See also comments below regarding location.
Signature / implementation
There are several possible implementations of duplicating transformations:
dup :: Arrow a => a b (b,b)
dup = id &&& id
dup :: a -> (a, a)
dup = join (,)
dup :: a -> (a, a)
dup x = (x, x)
The nice thing about the first one is that it works for all arrows, not just functions. We can still use it with functions, but we no longer need to arr dup all over the place.
Location
Obviously this would be partly dependent on the signature. If it works on arrows, then it makes sense to add it to Control.Arrow. That also avoids the name clash with existing code.
@mixphix : For one thing, GHC.IO.Device.dup :: IODevice a => a -> IO a already exists in base, so we will have to bikeshed the name already.
@treeowl :
GHC.IO.Deviceis not a common import.
I'm not sure how uncommon it is. Here's a search: https://github.com/search?q=ghc.io.device+dup+language%3AHaskell&type=code. I don't know how to search among all packages on hackage.
Note that GHC.IO.Device also defines a custom read function that is not compatible with the one in the Read class.
If both dup and arr2 are placed in Control.Arrow, which is not exported by the Prelude, then I'd argue that it's a safe change. Here's what github lists for Haskell code that lists both GHC.IO.Device and Control.Arrow : https://github.com/search?q=ghc.io.device+Control.Arrow+language%3AHaskell&type=code . The only one that looks like it could cause an issue is base-orphans.
EDIT (fix attributions for quotes).
@treeowl : For one thing, GHC.IO.Device.dup :: IODevice a => a -> IO a already exists in base, so we will have to bikeshed the name already. @mixphix :
GHC.IO.Deviceis not a common import.
You've mixed up the attributions for the quotes. @mixphix is the one who said the name clash might be a problem; I'm the one who pointed out that it's not a common import.
@treeowl My bad. Sorry about that. Fixed in the original comment.
Gentle nudge.
I don't know how to search among all packages on hackage.

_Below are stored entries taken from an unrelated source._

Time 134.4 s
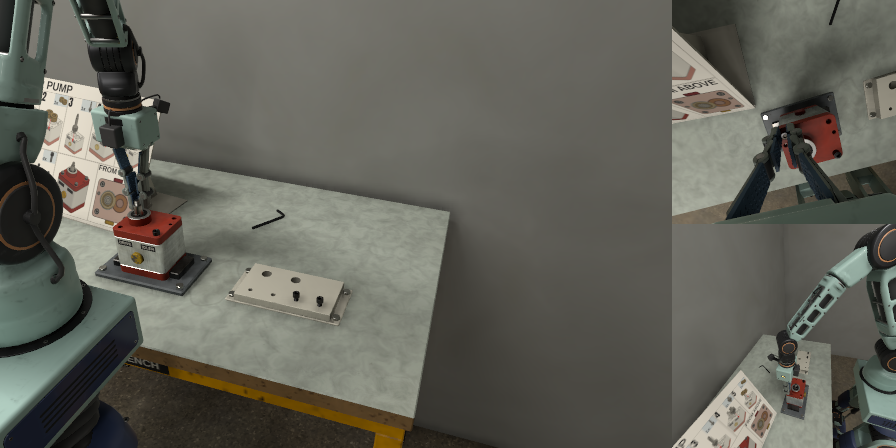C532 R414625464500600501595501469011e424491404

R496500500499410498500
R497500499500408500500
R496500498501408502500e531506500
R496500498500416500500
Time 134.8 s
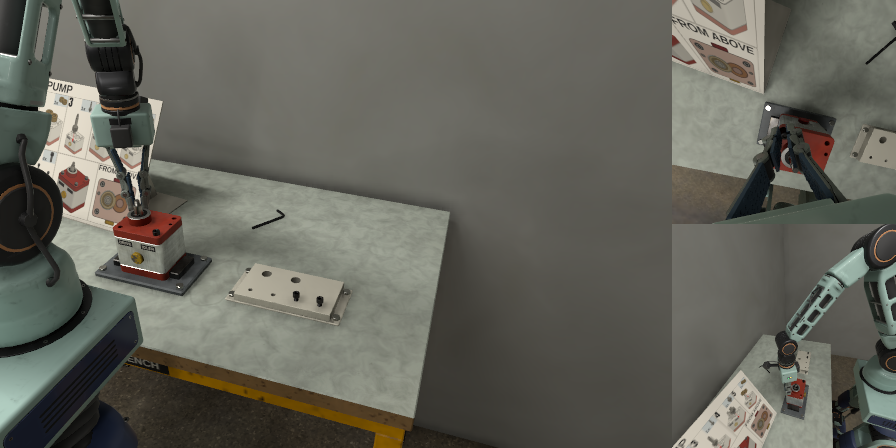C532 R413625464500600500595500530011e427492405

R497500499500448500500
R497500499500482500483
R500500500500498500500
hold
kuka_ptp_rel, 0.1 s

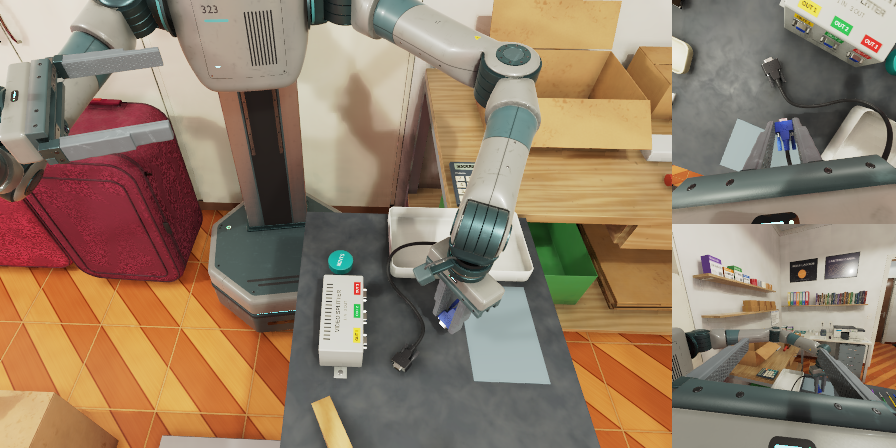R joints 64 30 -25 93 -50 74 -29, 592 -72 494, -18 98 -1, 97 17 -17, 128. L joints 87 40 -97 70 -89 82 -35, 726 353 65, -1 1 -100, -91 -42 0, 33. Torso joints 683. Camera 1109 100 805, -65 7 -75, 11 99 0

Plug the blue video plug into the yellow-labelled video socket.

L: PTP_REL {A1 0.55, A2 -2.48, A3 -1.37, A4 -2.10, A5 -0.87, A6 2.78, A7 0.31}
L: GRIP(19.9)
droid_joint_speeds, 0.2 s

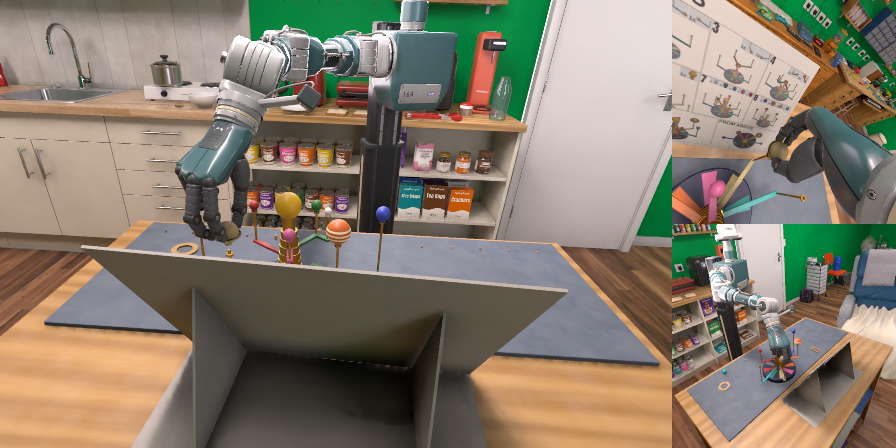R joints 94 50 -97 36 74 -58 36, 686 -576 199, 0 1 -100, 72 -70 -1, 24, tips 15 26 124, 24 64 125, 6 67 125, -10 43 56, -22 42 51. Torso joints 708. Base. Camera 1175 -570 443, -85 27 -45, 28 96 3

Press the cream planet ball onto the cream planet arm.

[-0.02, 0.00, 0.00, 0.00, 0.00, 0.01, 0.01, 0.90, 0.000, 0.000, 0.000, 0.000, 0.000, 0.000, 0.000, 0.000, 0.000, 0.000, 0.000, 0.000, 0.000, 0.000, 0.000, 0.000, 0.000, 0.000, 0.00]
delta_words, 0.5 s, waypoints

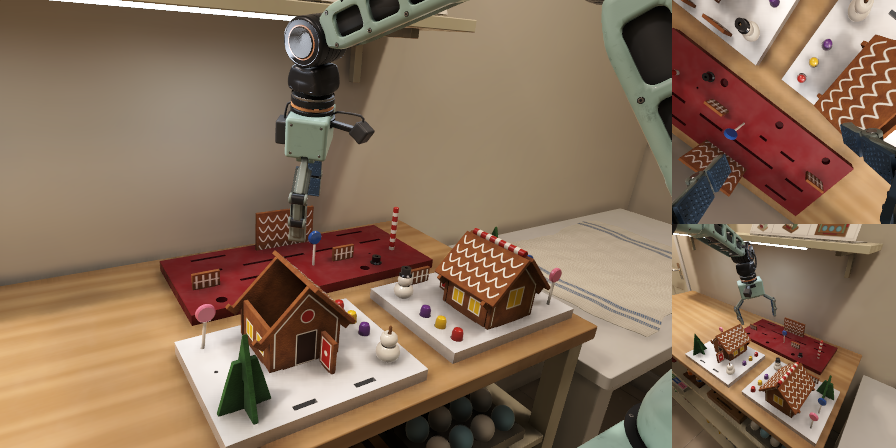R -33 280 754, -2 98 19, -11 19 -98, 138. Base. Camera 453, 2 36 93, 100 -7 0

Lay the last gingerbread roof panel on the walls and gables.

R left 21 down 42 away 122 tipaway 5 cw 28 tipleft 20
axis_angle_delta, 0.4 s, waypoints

https://hackage-search.serokell.io/?q=%5Cbdup%5Cb
There are quite a few mentions, although more analysis is needed whether any of them imports Data.Tuple / Control.Arrow at the same time. We use https://github.com/haskell/clc-stackage for impact analysis.
dup sounds good to me, indeed the name follows DUP in Forth and such.

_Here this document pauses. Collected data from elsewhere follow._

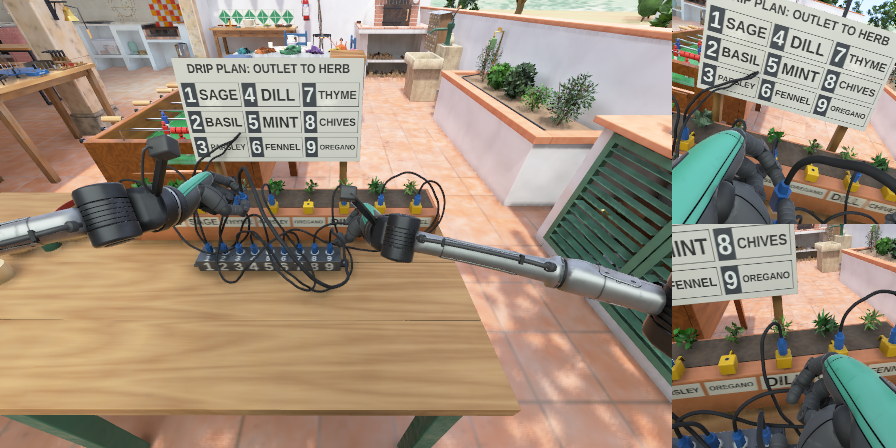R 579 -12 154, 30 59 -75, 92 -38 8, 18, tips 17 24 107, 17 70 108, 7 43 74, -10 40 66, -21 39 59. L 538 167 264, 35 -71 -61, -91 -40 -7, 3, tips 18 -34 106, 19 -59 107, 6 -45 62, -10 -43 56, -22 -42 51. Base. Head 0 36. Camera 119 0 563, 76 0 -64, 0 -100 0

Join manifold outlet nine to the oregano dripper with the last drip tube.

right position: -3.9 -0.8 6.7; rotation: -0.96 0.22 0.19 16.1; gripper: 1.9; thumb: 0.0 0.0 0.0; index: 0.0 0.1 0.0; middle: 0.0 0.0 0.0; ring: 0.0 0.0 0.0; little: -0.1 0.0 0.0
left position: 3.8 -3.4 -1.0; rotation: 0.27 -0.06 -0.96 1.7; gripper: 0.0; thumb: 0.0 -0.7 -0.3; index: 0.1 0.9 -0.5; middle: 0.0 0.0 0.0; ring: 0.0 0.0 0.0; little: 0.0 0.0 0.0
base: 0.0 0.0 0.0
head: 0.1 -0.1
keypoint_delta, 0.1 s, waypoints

arr2 seems to be a non-descriptive name to me, I would not have guessed what it does. A better name could convince me to add it, but as it stands arr . uncurry is not that long and much more readable.
arr2 seems to be a non-descriptive name to me
I think it's quite common for functions that operate on larger tuples to have a number indicating the arity. For example, in https://hackage.haskell.org/package/raft-0.3.7.2/docs/Data-Tuple-Util.html we have fst3, first3, fst4, first4. The package extra defines similar functions (up to arity 3). The same happens in regex-tdfa, MissingH, haskoin-core. The library tuple uses a similar naming scheme (the specific function names differ).
What are the next steps?
@ivanperez-keera please refer to https://github.com/haskell/core-libraries-committee/blob/main/PROPOSALS.md#the-how
It's up to proposer to decide on exact content of the proposal and prepare impact assessment. If I may suggest, given that the proposal touches frequently imported modules, you likely need a draft implementation first, because otherwise it would be impossible to prepare impact assessment.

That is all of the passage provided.